Sales activity eased in the fourth quarter but was higher for the year. Developers sold 2,940 private residential units, excluding executive condominiums, from October to December 2025, down from 3,288 units from July to September. For the whole of 2025, developers sold 10,815 units, the highest level since 2021, up from 6,467 units in 2024.

Huttons Asia chief executive Mark Yip noted that the three best-selling projects by units sold in the last three months of 2025 were Skye at Holland, Zyon Grand and Penrith.

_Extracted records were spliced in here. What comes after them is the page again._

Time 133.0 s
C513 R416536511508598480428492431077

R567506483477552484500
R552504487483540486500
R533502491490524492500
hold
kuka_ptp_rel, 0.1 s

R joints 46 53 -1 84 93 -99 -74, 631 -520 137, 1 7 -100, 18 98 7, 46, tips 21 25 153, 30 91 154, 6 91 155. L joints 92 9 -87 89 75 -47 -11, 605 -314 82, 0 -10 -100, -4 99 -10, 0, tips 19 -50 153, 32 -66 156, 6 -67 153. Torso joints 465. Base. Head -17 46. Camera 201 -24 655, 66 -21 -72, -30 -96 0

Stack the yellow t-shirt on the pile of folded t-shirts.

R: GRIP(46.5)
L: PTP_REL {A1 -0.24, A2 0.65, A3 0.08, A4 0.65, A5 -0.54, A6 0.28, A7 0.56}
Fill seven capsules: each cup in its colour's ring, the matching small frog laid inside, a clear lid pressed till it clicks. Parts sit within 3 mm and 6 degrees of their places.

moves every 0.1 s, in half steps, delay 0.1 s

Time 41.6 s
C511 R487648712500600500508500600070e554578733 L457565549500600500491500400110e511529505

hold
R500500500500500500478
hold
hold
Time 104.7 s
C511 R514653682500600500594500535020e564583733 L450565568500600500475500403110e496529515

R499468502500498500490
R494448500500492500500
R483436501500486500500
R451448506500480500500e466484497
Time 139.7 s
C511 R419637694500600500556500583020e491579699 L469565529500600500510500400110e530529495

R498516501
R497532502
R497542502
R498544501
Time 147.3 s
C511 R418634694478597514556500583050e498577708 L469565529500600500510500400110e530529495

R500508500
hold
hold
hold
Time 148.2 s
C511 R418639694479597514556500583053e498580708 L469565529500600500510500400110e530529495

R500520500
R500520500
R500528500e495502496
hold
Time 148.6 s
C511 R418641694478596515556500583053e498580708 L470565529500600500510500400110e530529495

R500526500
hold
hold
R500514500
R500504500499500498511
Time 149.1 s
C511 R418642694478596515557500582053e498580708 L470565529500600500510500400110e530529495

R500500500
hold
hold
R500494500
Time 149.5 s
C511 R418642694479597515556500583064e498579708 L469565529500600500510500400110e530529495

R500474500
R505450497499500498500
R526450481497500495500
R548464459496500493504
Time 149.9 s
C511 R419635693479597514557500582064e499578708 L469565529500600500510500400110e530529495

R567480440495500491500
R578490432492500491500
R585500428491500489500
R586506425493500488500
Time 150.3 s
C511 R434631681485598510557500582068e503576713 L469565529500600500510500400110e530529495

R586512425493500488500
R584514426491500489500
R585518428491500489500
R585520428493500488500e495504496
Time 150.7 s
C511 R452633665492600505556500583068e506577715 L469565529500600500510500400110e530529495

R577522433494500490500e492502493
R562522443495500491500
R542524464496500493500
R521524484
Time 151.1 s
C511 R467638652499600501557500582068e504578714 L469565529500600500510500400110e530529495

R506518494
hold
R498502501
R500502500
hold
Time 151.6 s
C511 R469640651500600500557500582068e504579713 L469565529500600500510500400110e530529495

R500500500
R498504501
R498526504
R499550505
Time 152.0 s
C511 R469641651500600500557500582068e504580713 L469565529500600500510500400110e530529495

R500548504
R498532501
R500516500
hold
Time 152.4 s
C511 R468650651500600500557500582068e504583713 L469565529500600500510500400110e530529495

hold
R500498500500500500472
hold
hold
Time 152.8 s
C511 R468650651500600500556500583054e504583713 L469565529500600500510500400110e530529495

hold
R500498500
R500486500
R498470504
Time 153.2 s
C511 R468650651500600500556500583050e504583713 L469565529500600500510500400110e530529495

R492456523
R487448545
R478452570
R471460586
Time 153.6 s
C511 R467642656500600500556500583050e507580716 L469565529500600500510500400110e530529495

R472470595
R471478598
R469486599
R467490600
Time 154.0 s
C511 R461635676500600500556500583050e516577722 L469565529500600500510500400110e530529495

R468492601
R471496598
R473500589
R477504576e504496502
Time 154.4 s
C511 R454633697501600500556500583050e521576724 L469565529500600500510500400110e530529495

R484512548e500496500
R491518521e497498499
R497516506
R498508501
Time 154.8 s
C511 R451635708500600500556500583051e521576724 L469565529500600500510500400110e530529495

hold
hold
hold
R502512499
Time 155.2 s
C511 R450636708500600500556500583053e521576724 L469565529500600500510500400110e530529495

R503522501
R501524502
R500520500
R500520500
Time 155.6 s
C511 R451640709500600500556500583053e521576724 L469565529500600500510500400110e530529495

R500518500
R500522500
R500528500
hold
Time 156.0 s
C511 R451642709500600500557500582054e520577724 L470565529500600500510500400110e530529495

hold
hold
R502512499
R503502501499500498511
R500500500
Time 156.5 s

Skye at Holland, a 666-unit project in the core central region, was nearly sold out on the first day of its launch, at a median price of $2,948 per sq foot. Zyon Grand sold 610 out of 706 units in the quarter, and Penrith moved 448 of 462 units.

“Many of the project launches in 2025 were well-located and attractively priced against resale private homes and resale HDB flats in the vicinity, hence they drew buyers. The lower interest rates gave sales a further push,” said Mr Yip.

Developers also launched 2,632 uncompleted private residential units in the fourth quarter, compared with 4,191 units in the third quarter. For the full year, launches rose to 11,482 units, up from 6,647 units in 2024.

Resale transactions eased in the fourth quarter of 2025 to 3,529 units, from 3,881 units in the third quarter, accounting for 52.7 per cent of all sales.

In the same period, sub-sales dipped slightly to 230 units from 235 units, making up 3.4 per cent of total transactions. A sub-sale occurs when a condominium unit bought directly from a developer is sold to another buyer before the project is completed.

For the full year, there were 14,622 resale transactions and 1,055 sub-sale transactions. These figures are close to 2024’s 14,053 resale transactions and 1,428 sub-sale transactions.

PropNex chief executive Kelvin Fong said: “Falling sub-sales – commonly seen as a proxy for property speculation – may indicate that buying activity is increasingly driven by owner-occupiers and purchasers who take a longer-term view, which will be positive for market stability. Fewer sub-sales could also mean that buyers have stronger financial holding power, or face less financing stress due to high interest rates.”

He added that market stability and sales momentum from 2025 could carry into 2026, supported by lower borrowing costs that are helping to anchor buyer confidence and improve affordability.

As at Jan 23, 2026, the three-month compounded Singapore Overnight Rate Average, which banks use to price home loan packages, stood at around 1.14 per cent, the lowest since July 2022, Mr Fong noted.

Some two-year fixed-rate home loan packages are now being offered at around 1.4 per cent to 1.5 per cent per annum, significantly lower than more than 4 per cent per annum at the end of 2022, easing debt burdens for home buyers, he said.

A total of 2,018 private homes, including executive condos, were completed in the last three months of 2025, bringing total completions in 2025 to 7,996 units.

URA said a significant pipeline of 57,000 private residential units, including executive condos, is expected to be completed in the next few years.